Compounded annual growth rate (CAGR) would be suitable if I bought a non-dividend-paying stock in one shot, and later sold it completely in one shot. However, CAGR may not be suitable if the stock pays cash dividends (which I may or may not choose to reinvest), or if I buy more shares of the stock on another day, or if I later reduce my holdings of the stock without selling all my shares.

I thought about using the yield-to-maturity (YTM) metric that is commonly used for bonds since it is able to handle multiple inflows (initial investment, additional investment), multiple outflows (dividends, partial sales), and makes no assumption about reinvestment . When plugging in the numbers into the YTM formula, I will simply assume that I am now selling all my shares of the stock at its current market price. Is this a sound method? Are there other suitable metrics?

• – Flux
Sep 21, 2022 at 13:48

There are two metrics that are commonly used.

First is time-weighted rate of return. You calculate it for each day, separately. It tells essentially if you reset your investment such that you have \$1 in the beginning of the day, what would you have at the end of the day. For example 3% time-weighted rate of return in one day means you would have \$1.03 at the end of the day.

Time-weighted rate of return is multiplicative.

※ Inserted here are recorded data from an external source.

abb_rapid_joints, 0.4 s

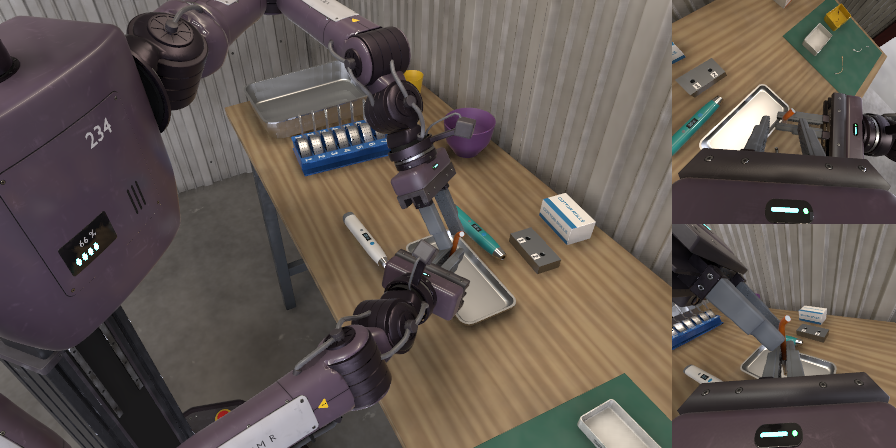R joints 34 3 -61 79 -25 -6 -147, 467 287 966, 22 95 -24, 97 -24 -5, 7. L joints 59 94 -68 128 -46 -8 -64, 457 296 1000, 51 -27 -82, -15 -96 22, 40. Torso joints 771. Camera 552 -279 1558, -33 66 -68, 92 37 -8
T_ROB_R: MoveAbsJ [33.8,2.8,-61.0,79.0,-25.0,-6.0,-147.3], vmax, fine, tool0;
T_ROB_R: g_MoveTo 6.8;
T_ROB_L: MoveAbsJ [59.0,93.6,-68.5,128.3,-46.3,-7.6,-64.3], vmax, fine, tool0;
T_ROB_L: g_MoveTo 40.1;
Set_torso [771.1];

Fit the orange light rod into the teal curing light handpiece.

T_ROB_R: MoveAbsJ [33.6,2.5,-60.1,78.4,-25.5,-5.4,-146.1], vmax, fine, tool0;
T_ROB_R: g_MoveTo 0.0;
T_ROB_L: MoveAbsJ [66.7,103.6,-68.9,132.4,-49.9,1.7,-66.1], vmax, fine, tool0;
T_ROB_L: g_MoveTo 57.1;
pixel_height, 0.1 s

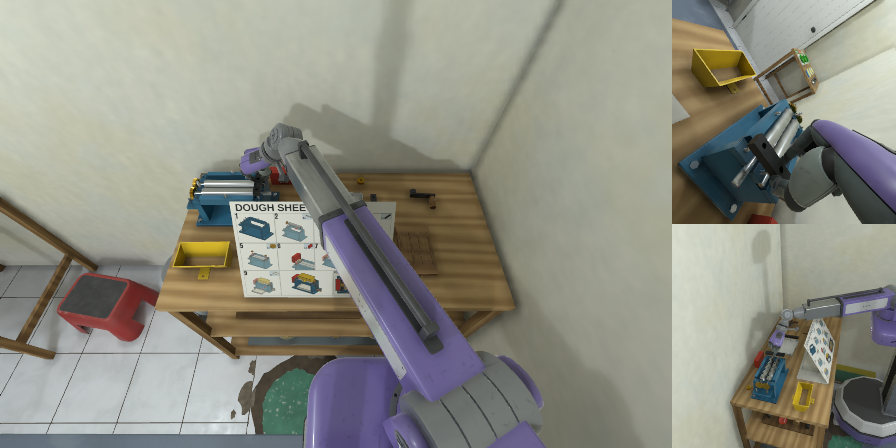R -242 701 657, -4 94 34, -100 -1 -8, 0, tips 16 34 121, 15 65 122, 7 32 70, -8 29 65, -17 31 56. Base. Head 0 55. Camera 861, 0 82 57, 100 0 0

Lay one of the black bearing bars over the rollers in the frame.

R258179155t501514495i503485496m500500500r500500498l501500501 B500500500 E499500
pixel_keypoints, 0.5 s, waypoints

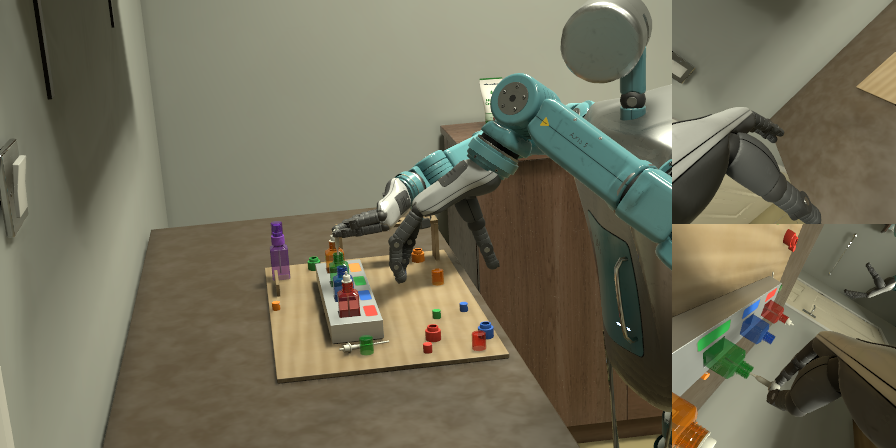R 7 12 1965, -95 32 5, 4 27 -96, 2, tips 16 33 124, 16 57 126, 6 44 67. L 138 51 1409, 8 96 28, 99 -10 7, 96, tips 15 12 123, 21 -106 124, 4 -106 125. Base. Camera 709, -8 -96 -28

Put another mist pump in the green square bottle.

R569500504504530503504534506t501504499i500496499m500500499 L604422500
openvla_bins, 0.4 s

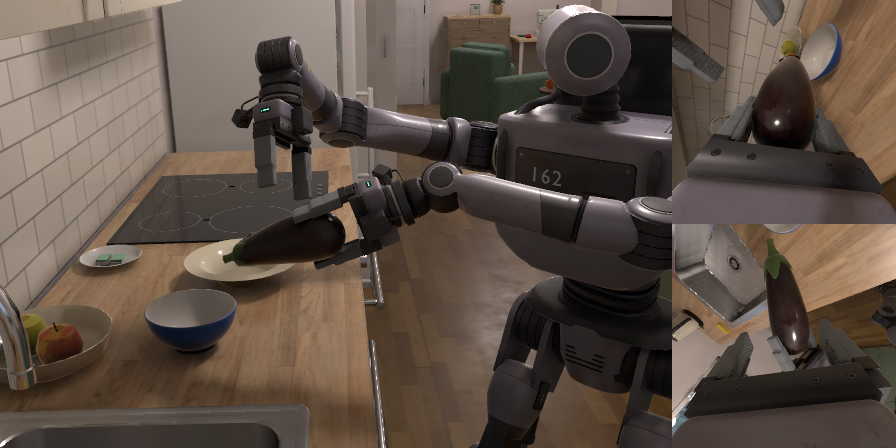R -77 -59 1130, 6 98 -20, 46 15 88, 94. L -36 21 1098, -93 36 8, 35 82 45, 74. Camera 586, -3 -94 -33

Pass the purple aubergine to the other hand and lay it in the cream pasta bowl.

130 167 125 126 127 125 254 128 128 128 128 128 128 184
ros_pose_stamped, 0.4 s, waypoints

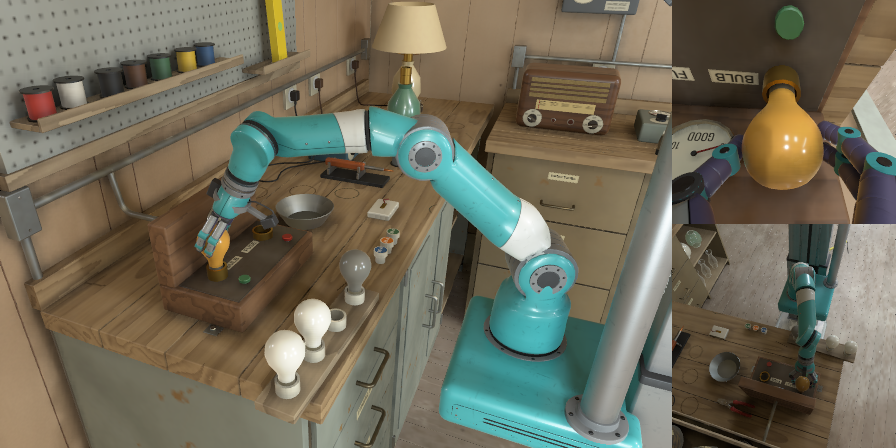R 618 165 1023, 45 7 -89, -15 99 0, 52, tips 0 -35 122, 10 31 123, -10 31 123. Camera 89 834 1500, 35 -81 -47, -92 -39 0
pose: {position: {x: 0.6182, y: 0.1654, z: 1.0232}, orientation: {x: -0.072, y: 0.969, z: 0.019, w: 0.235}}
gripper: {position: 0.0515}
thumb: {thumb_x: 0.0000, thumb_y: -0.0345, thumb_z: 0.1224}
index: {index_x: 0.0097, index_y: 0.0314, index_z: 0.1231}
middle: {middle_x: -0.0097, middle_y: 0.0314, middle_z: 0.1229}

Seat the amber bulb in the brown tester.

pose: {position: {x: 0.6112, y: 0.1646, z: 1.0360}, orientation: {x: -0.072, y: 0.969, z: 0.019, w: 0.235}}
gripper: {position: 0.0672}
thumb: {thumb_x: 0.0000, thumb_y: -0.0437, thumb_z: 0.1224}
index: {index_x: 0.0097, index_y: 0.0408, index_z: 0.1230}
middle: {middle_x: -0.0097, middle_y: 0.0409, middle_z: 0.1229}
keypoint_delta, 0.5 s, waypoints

Example: if one day yields 1%, another 2%, third 3% and fourth 4% then the total return is `1.01*1.02*1.03*1.04 = 1.10355024` or 10.355024%. Not additive in which case the total return would be exactly 10%.

The main difficulty of using time-weighted rate of return is that you have to have the price information for all stocks you hold for each day. In theory, you could skip some days and use only days when something happens (such as you buying or selling a stock or dividends being paid).

Another is money-weighted rate of return. In gives one number, an average annual return for the period for which you did your investment.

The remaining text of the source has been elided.